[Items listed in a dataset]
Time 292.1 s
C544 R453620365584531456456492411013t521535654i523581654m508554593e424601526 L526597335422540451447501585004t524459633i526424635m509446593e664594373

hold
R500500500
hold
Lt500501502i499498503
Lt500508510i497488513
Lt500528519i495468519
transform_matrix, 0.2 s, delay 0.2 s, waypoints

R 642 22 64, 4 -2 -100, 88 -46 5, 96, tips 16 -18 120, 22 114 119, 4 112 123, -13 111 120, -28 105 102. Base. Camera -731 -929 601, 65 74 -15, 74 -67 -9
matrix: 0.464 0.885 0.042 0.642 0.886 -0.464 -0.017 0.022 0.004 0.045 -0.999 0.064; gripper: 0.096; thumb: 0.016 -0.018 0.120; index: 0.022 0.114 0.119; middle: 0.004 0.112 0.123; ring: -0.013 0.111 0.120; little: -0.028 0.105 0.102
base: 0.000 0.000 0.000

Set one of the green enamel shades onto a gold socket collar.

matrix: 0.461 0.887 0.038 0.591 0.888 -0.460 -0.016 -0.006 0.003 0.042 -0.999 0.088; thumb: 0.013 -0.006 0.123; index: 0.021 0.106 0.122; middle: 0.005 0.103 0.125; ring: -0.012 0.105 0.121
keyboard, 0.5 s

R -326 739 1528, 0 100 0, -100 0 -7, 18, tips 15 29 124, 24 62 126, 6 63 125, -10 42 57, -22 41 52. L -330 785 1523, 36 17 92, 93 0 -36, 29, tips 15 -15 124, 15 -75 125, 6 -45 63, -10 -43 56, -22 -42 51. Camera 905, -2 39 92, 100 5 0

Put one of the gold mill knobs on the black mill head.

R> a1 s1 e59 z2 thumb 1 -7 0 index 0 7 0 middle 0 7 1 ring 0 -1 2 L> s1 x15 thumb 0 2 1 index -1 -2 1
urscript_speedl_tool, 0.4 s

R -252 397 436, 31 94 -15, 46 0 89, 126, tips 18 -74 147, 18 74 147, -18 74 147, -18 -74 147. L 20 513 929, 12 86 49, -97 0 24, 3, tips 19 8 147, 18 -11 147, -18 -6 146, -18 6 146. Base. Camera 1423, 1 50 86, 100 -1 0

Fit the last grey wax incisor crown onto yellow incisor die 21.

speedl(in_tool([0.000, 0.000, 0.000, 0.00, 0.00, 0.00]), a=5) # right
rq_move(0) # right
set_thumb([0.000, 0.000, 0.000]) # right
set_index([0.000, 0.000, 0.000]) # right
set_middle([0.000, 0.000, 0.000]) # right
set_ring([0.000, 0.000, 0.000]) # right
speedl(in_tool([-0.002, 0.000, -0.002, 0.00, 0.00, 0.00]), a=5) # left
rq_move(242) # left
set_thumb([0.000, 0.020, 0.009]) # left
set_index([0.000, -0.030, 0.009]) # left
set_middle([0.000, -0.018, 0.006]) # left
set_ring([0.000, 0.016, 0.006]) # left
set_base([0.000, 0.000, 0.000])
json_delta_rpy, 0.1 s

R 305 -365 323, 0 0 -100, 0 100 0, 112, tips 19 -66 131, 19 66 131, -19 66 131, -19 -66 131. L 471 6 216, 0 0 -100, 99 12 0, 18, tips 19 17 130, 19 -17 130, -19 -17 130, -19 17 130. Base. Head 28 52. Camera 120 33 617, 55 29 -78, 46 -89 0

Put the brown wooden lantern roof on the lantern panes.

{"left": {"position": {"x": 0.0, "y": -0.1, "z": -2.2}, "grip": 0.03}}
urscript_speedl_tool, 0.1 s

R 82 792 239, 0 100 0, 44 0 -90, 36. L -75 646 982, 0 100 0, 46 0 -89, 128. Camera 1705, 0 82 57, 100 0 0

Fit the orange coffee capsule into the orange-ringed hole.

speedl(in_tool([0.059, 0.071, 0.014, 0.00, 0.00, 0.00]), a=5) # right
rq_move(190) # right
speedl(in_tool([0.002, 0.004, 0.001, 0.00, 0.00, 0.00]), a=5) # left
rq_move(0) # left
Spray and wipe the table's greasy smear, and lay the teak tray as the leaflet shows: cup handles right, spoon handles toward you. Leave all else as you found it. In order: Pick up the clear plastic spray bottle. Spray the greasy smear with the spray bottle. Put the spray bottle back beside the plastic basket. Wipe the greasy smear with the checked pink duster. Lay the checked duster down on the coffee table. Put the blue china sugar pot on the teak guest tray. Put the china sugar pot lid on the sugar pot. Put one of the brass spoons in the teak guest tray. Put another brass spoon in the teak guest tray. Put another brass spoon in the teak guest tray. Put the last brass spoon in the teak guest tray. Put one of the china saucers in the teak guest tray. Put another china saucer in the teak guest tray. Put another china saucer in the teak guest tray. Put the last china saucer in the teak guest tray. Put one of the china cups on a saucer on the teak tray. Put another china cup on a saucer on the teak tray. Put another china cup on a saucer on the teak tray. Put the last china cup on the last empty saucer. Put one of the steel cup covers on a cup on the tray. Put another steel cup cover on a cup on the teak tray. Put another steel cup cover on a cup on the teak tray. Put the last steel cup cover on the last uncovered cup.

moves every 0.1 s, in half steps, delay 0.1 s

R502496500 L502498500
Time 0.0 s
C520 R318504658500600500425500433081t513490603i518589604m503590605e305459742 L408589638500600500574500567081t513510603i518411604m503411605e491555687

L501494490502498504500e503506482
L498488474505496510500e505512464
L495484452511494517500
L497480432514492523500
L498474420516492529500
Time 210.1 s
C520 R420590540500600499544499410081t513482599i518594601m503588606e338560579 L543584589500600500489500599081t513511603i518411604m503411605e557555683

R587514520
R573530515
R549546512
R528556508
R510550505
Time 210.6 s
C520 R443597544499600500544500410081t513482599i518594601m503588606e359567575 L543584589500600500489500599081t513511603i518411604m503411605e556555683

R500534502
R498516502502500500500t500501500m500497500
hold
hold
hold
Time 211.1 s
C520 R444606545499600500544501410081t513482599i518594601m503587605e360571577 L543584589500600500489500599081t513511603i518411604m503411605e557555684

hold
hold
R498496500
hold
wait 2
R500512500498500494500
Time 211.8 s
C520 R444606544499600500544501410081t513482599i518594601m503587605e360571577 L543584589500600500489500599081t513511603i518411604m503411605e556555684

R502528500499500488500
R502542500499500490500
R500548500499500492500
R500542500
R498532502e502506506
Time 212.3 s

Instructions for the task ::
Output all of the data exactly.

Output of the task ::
Time 292.1 s
C544 R453620365584531456456492411013t521535654i523581654m508554593e424601526 L526597335422540451447501585004t524459633i526424635m509446593e664594373

hold
R500500500
hold
Lt500501502i499498503
Lt500508510i497488513
Lt500528519i495468519
transform_matrix, 0.2 s, delay 0.2 s, waypoints

R 642 22 64, 4 -2 -100, 88 -46 5, 96, tips 16 -18 120, 22 114 119, 4 112 123, -13 111 120, -28 105 102. Base. Camera -731 -929 601, 65 74 -15, 74 -67 -9
matrix: 0.464 0.885 0.042 0.642 0.886 -0.464 -0.017 0.022 0.004 0.045 -0.999 0.064; gripper: 0.096; thumb: 0.016 -0.018 0.120; index: 0.022 0.114 0.119; middle: 0.004 0.112 0.123; ring: -0.013 0.111 0.120; little: -0.028 0.105 0.102
base: 0.000 0.000 0.000

Set one of the green enamel shades onto a gold socket collar.

matrix: 0.461 0.887 0.038 0.591 0.888 -0.460 -0.016 -0.006 0.003 0.042 -0.999 0.088; thumb: 0.013 -0.006 0.123; index: 0.021 0.106 0.122; middle: 0.005 0.103 0.125; ring: -0.012 0.105 0.121
keyboard, 0.5 s

R -326 739 1528, 0 100 0, -100 0 -7, 18, tips 15 29 124, 24 62 126, 6 63 125, -10 42 57, -22 41 52. L -330 785 1523, 36 17 92, 93 0 -36, 29, tips 15 -15 124, 15 -75 125, 6 -45 63, -10 -43 56, -22 -42 51. Camera 905, -2 39 92, 100 5 0

Put one of the gold mill knobs on the black mill head.

R> a1 s1 e59 z2 thumb 1 -7 0 index 0 7 0 middle 0 7 1 ring 0 -1 2 L> s1 x15 thumb 0 2 1 index -1 -2 1
urscript_speedl_tool, 0.4 s

R -252 397 436, 31 94 -15, 46 0 89, 126, tips 18 -74 147, 18 74 147, -18 74 147, -18 -74 147. L 20 513 929, 12 86 49, -97 0 24, 3, tips 19 8 147, 18 -11 147, -18 -6 146, -18 6 146. Base. Camera 1423, 1 50 86, 100 -1 0

Fit the last grey wax incisor crown onto yellow incisor die 21.

speedl(in_tool([0.000, 0.000, 0.000, 0.00, 0.00, 0.00]), a=5) # right
rq_move(0) # right
set_thumb([0.000, 0.000, 0.000]) # right
set_index([0.000, 0.000, 0.000]) # right
set_middle([0.000, 0.000, 0.000]) # right
set_ring([0.000, 0.000, 0.000]) # right
speedl(in_tool([-0.002, 0.000, -0.002, 0.00, 0.00, 0.00]), a=5) # left
rq_move(242) # left
set_thumb([0.000, 0.020, 0.009]) # left
set_index([0.000, -0.030, 0.009]) # left
set_middle([0.000, -0.018, 0.006]) # left
set_ring([0.000, 0.016, 0.006]) # left
set_base([0.000, 0.000, 0.000])
json_delta_rpy, 0.1 s

R 305 -365 323, 0 0 -100, 0 100 0, 112, tips 19 -66 131, 19 66 131, -19 66 131, -19 -66 131. L 471 6 216, 0 0 -100, 99 12 0, 18, tips 19 17 130, 19 -17 130, -19 -17 130, -19 17 130. Base. Head 28 52. Camera 120 33 617, 55 29 -78, 46 -89 0

Put the brown wooden lantern roof on the lantern panes.

{"left": {"position": {"x": 0.0, "y": -0.1, "z": -2.2}, "grip": 0.03}}
urscript_speedl_tool, 0.1 s

R 82 792 239, 0 100 0, 44 0 -90, 36. L -75 646 982, 0 100 0, 46 0 -89, 128. Camera 1705, 0 82 57, 100 0 0

Fit the orange coffee capsule into the orange-ringed hole.

speedl(in_tool([0.059, 0.071, 0.014, 0.00, 0.00, 0.00]), a=5) # right
rq_move(190) # right
speedl(in_tool([0.002, 0.004, 0.001, 0.00, 0.00, 0.00]), a=5) # left
rq_move(0) # left
Spray and wipe the table's greasy smear, and lay the teak tray as the leaflet shows: cup handles right, spoon handles toward you. Leave all else as you found it. In order: Pick up the clear plastic spray bottle. Spray the greasy smear with the spray bottle. Put the spray bottle back beside the plastic basket. Wipe the greasy smear with the checked pink duster. Lay the checked duster down on the coffee table. Put the blue china sugar pot on the teak guest tray. Put the china sugar pot lid on the sugar pot. Put one of the brass spoons in the teak guest tray. Put another brass spoon in the teak guest tray. Put another brass spoon in the teak guest tray. Put the last brass spoon in the teak guest tray. Put one of the china saucers in the teak guest tray. Put another china saucer in the teak guest tray. Put another china saucer in the teak guest tray. Put the last china saucer in the teak guest tray. Put one of the china cups on a saucer on the teak tray. Put another china cup on a saucer on the teak tray. Put another china cup on a saucer on the teak tray. Put the last china cup on the last empty saucer. Put one of the steel cup covers on a cup on the tray. Put another steel cup cover on a cup on the teak tray. Put another steel cup cover on a cup on the teak tray. Put the last steel cup cover on the last uncovered cup.

moves every 0.1 s, in half steps, delay 0.1 s

R502496500 L502498500
Time 0.0 s
C520 R318504658500600500425500433081t513490603i518589604m503590605e305459742 L408589638500600500574500567081t513510603i518411604m503411605e491555687

L501494490502498504500e503506482
L498488474505496510500e505512464
L495484452511494517500
L497480432514492523500
L498474420516492529500
Time 210.1 s
C520 R420590540500600499544499410081t513482599i518594601m503588606e338560579 L543584589500600500489500599081t513511603i518411604m503411605e557555683

R587514520
R573530515
R549546512
R528556508
R510550505
Time 210.6 s
C520 R443597544499600500544500410081t513482599i518594601m503588606e359567575 L543584589500600500489500599081t513511603i518411604m503411605e556555683

R500534502
R498516502502500500500t500501500m500497500
hold
hold
hold
Time 211.1 s
C520 R444606545499600500544501410081t513482599i518594601m503587605e360571577 L543584589500600500489500599081t513511603i518411604m503411605e557555684

hold
hold
R498496500
hold
wait 2
R500512500498500494500
Time 211.8 s
C520 R444606544499600500544501410081t513482599i518594601m503587605e360571577 L543584589500600500489500599081t513511603i518411604m503411605e556555684

R502528500499500488500
R502542500499500490500
R500548500499500492500
R500542500
R498532502e502506506
Time 212.3 s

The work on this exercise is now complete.